On the colder side of Alaska’s north slope, 460 miles north of Fairbanks, Cory sets up shop each summer at the U.S. Arctic Long Term Ecological Research site. She arrives before May 1 so she doesn’t miss the annual freshet—when snow and ice melt within a few days and lay bare the brown tundra.

Beneath the surface of the tundra is permafrost. In some areas, ice below the surface holds the soil in place. When that ice melts, the ground slumps, creating landslides and sinkholes that scientists call thermokarsts. [Thermo refers to heat; karst, derived from German, refers to sinking land.]

Click to read photo caption. Photo by Rose Cory

Sometimes the thermokarsts are small—like the footprint of a house. Often, though, they’re larger than a football field. They can range in depth from a few feet to several meters. Many thermokarsts are near lakes, streams, and rivers—bodies of water rife with bacteria. Those are the thermokarsts Cory studies.

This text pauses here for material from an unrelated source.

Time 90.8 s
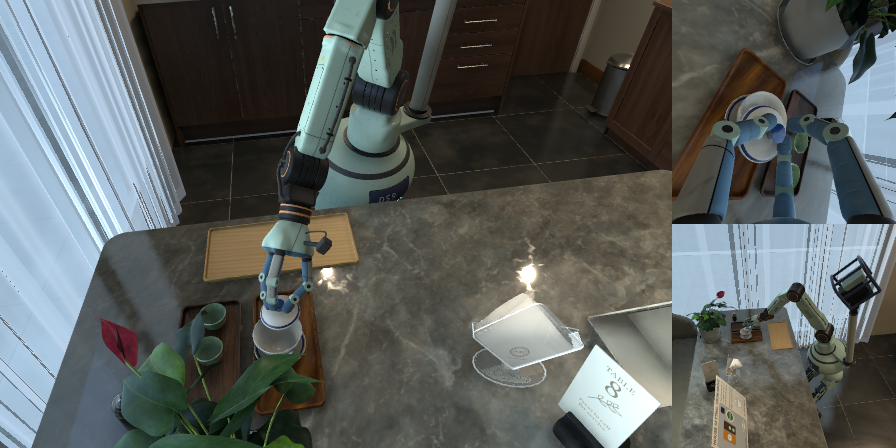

Click to read photo caption. Photo by Rose Cory

To get to them, she sometimes walks two miles while carrying backpacks full of experimentation devices and gallon jugs for water collection. Other times she helicopters for many miles.

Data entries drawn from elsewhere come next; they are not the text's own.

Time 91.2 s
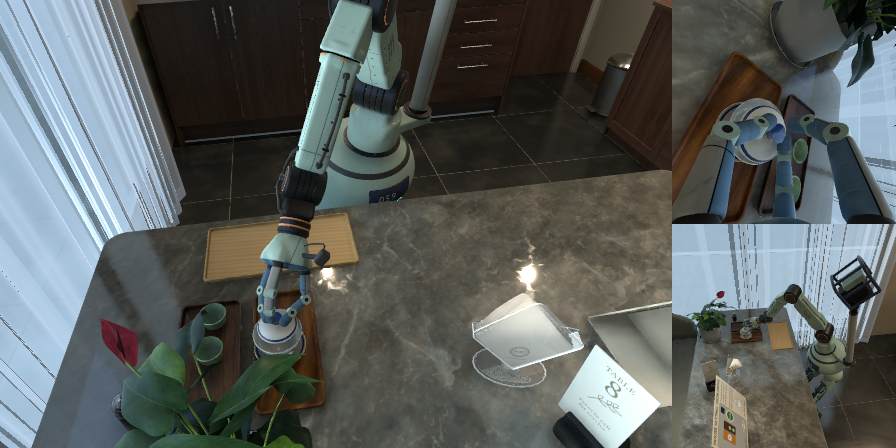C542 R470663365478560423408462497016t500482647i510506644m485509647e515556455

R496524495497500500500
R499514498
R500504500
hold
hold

Once on site, she can see how the release of ancient carbon affects the water. Streams turn golden-brown. Viewed from above, some lakes turn light blue from the influx of carbon. “It’s like when you put a tea bag in hot water,” she says. The chemical components of the tea plant dissolve and gives the water color.

Click to read photo caption.

In the case of a thermokarst, the once-frozen organic carbon changes the color and composition of the warmer surface waters.

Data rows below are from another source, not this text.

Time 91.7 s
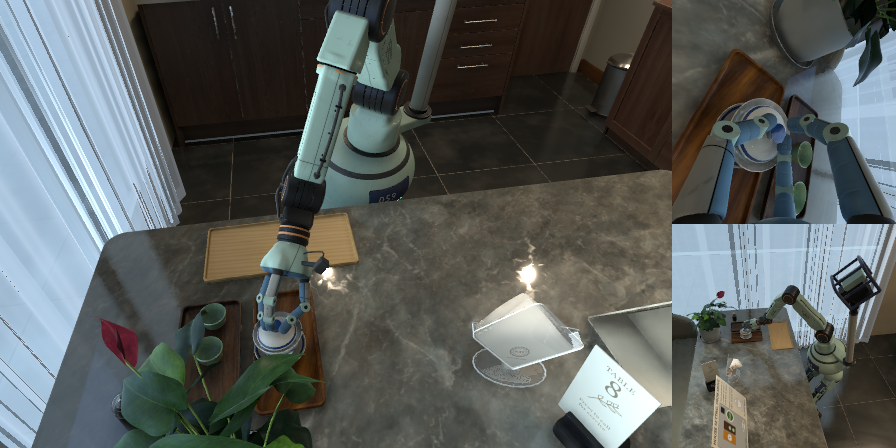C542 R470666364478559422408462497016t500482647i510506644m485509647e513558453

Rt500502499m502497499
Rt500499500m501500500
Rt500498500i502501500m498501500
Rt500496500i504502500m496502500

Cory’s team then samples the water near the thermokarst, as well as water downstream, upstream, and from nearby waterways that have collected carbon deposits from surface soil runoff. Cory feeds the carbon-rich water to bacteria. Some samples she exposes to ultraviolet light. Other samples she doesn’t. Then she measures the rate at which the bacteria convert the carbon into CO2.

Click to read photo caption.

She did that at seven thermokarsts and twenty other sites during the summers of 2010 and 2011.

Turns out that bacteria can convert 40 percent more of the ancient carbon into CO2 when the carbon is exposed to ultraviolet light—a component of sunlight. Cory also found that 40 percent more of the ancient carbon was converted into CO2 than was the carbon from typical surface soil runoff.

Click to read photo caption. Photo by Rose Cory

According to Cory, ultraviolet light slightly alters the ancient carbon, making it more palatable to bacteria.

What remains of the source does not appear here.